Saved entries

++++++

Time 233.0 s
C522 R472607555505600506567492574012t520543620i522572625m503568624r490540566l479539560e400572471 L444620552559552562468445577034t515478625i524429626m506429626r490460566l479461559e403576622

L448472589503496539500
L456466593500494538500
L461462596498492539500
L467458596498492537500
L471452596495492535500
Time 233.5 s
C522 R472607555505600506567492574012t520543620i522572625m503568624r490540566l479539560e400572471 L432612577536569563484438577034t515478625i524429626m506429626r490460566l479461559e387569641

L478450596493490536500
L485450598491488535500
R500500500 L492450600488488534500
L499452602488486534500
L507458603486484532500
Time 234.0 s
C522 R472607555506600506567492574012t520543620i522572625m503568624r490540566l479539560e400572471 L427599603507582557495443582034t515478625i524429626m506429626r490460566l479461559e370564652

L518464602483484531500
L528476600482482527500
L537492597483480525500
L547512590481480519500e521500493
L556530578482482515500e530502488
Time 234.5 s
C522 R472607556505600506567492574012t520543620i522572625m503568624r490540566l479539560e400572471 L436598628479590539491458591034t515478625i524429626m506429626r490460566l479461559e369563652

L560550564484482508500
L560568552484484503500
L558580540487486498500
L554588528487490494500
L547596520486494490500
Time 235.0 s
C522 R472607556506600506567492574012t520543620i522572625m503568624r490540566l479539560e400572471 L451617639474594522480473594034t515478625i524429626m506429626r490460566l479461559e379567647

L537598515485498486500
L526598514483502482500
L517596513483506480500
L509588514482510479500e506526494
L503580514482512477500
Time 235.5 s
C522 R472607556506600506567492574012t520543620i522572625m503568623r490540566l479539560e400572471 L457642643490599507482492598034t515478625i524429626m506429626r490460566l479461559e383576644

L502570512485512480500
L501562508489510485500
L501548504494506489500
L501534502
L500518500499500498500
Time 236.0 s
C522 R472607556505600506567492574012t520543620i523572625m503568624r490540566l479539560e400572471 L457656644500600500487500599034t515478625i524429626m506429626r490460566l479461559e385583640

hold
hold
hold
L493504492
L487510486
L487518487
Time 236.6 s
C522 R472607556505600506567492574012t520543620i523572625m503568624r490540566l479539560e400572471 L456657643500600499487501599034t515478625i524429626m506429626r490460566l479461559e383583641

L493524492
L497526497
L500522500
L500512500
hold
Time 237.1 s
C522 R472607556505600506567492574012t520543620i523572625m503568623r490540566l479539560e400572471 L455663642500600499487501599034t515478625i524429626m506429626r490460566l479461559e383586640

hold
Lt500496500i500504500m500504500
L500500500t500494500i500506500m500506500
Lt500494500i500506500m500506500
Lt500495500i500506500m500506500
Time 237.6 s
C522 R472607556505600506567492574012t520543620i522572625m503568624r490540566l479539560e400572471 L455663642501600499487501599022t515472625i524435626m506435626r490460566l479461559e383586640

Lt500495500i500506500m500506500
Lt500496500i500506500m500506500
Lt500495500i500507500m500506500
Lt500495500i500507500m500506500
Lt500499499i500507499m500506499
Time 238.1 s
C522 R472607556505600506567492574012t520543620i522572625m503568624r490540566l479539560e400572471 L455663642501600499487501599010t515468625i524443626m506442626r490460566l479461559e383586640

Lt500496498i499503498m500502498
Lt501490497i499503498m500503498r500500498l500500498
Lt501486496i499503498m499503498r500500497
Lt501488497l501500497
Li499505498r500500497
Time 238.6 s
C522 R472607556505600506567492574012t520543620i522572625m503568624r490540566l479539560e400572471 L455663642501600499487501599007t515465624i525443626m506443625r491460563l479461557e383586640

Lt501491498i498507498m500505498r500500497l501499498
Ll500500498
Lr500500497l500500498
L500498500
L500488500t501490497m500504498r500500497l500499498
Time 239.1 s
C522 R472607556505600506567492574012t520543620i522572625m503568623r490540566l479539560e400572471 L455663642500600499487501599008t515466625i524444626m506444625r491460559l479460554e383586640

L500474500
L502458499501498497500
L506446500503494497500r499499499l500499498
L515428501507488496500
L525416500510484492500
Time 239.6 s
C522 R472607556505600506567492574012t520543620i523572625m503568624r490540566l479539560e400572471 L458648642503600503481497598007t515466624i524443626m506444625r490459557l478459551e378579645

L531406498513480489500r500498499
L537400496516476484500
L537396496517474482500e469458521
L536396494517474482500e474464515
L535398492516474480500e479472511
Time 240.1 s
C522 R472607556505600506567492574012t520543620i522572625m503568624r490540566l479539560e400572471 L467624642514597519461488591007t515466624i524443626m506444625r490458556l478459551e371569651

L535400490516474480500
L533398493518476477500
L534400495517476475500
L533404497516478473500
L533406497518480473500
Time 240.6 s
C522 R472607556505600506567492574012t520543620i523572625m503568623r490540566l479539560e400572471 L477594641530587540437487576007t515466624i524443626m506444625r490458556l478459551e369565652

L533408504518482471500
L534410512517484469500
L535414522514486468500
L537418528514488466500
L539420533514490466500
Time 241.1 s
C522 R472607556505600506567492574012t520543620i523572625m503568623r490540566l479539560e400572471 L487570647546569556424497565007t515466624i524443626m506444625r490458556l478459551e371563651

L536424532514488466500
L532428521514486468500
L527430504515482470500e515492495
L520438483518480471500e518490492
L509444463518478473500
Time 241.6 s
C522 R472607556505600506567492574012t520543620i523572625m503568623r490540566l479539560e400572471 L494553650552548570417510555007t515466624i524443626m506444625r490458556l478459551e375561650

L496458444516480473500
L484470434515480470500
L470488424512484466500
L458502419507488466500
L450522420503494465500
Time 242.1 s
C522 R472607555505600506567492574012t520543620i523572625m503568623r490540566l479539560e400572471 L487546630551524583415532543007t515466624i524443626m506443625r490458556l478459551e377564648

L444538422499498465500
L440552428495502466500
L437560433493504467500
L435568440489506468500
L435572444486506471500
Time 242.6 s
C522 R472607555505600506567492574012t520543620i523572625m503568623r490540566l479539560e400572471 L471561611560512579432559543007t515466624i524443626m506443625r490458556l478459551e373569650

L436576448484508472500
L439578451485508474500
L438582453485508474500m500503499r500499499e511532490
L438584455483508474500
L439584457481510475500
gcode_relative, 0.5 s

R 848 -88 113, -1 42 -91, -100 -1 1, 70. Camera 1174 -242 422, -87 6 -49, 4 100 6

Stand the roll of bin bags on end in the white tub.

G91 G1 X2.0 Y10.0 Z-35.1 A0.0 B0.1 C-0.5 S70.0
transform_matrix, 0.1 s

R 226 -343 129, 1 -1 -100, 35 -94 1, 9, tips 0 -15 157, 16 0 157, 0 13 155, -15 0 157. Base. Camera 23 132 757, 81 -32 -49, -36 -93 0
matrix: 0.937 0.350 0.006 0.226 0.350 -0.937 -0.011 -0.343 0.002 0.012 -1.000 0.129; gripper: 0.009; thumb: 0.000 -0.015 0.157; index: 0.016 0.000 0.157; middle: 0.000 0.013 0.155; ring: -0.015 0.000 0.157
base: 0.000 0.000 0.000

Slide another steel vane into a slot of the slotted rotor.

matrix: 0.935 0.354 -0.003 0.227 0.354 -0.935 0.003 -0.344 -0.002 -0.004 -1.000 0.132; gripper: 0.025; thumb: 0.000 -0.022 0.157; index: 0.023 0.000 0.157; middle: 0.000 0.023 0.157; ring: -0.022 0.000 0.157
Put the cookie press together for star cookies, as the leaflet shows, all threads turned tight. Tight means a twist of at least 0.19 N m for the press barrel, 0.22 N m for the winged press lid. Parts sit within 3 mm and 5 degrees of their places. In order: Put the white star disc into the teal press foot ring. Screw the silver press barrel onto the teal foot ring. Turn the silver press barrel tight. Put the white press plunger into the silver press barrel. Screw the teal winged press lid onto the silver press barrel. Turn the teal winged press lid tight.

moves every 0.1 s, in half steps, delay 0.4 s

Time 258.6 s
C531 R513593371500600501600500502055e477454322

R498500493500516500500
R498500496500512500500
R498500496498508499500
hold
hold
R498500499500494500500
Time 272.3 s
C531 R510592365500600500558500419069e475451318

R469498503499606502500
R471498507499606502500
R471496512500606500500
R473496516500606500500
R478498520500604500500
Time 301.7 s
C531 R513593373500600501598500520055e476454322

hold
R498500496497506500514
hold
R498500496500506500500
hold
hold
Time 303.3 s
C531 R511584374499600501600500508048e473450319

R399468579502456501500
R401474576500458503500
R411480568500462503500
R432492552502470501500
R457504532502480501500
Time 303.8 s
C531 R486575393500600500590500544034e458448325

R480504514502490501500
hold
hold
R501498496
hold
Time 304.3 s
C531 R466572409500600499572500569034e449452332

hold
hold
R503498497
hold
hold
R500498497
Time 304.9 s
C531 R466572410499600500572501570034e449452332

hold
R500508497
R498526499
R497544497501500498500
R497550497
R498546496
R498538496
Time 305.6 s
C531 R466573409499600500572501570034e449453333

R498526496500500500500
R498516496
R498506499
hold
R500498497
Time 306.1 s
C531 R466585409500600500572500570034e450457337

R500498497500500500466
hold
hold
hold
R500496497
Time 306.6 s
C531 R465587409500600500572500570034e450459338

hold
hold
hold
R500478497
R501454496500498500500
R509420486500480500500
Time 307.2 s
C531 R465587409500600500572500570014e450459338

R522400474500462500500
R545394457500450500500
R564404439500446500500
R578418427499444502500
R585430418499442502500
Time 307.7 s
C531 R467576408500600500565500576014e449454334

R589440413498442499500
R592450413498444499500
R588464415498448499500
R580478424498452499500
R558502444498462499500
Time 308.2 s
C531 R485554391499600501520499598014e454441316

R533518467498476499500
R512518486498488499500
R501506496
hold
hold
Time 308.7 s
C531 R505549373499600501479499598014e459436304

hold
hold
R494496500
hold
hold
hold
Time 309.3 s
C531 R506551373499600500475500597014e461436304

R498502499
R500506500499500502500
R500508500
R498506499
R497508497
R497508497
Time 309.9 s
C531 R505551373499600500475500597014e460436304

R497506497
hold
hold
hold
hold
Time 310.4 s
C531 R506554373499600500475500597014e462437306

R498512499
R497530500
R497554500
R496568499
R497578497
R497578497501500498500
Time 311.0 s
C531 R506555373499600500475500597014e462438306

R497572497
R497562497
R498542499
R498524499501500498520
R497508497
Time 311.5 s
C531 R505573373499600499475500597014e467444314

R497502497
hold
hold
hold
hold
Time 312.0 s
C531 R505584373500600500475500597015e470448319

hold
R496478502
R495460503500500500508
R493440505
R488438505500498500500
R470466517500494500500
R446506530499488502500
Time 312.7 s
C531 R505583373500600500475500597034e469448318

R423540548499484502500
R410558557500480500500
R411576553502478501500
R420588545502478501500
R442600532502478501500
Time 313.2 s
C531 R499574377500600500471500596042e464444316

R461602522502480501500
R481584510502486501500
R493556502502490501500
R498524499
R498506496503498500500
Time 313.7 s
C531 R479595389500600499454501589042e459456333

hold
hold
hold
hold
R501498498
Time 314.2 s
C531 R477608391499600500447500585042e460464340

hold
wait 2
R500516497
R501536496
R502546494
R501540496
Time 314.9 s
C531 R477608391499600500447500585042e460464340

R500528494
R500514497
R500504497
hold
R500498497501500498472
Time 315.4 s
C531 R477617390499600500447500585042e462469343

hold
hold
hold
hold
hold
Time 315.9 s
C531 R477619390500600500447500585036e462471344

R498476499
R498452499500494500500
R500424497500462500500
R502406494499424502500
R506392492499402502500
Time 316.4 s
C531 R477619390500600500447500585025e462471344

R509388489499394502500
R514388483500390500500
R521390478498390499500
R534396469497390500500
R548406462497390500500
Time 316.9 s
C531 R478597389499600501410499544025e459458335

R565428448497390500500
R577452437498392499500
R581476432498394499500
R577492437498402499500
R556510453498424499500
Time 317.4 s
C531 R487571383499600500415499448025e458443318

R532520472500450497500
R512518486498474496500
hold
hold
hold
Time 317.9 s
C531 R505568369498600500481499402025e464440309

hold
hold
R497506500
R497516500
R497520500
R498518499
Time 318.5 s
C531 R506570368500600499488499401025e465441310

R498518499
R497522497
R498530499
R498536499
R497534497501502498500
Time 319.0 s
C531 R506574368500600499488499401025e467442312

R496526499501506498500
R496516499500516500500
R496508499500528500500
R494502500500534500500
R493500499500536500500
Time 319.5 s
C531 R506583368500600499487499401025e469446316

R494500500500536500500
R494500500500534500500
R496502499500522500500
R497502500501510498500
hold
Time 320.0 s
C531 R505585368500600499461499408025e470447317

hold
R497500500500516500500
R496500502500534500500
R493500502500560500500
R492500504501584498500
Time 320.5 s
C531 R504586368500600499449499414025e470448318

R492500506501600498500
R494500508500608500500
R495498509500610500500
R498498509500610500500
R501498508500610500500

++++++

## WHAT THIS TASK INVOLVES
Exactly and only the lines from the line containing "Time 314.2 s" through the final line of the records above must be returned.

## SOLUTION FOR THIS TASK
Time 314.2 s
C531 R477608391499600500447500585042e460464340

hold
wait 2
R500516497
R501536496
R502546494
R501540496
Time 314.9 s
C531 R477608391499600500447500585042e460464340

R500528494
R500514497
R500504497
hold
R500498497501500498472
Time 315.4 s
C531 R477617390499600500447500585042e462469343

hold
hold
hold
hold
hold
Time 315.9 s
C531 R477619390500600500447500585036e462471344

R498476499
R498452499500494500500
R500424497500462500500
R502406494499424502500
R506392492499402502500
Time 316.4 s
C531 R477619390500600500447500585025e462471344

R509388489499394502500
R514388483500390500500
R521390478498390499500
R534396469497390500500
R548406462497390500500
Time 316.9 s
C531 R478597389499600501410499544025e459458335

R565428448497390500500
R577452437498392499500
R581476432498394499500
R577492437498402499500
R556510453498424499500
Time 317.4 s
C531 R487571383499600500415499448025e458443318

R532520472500450497500
R512518486498474496500
hold
hold
hold
Time 317.9 s
C531 R505568369498600500481499402025e464440309

hold
hold
R497506500
R497516500
R497520500
R498518499
Time 318.5 s
C531 R506570368500600499488499401025e465441310

R498518499
R497522497
R498530499
R498536499
R497534497501502498500
Time 319.0 s
C531 R506574368500600499488499401025e467442312

R496526499501506498500
R496516499500516500500
R496508499500528500500
R494502500500534500500
R493500499500536500500
Time 319.5 s
C531 R506583368500600499487499401025e469446316

R494500500500536500500
R494500500500534500500
R496502499500522500500
R497502500501510498500
hold
Time 320.0 s
C531 R505585368500600499461499408025e470447317

hold
R497500500500516500500
R496500502500534500500
R493500502500560500500
R492500504501584498500
Time 320.5 s
C531 R504586368500600499449499414025e470448318

R492500506501600498500
R494500508500608500500
R495498509500610500500
R498498509500610500500
R501498508500610500500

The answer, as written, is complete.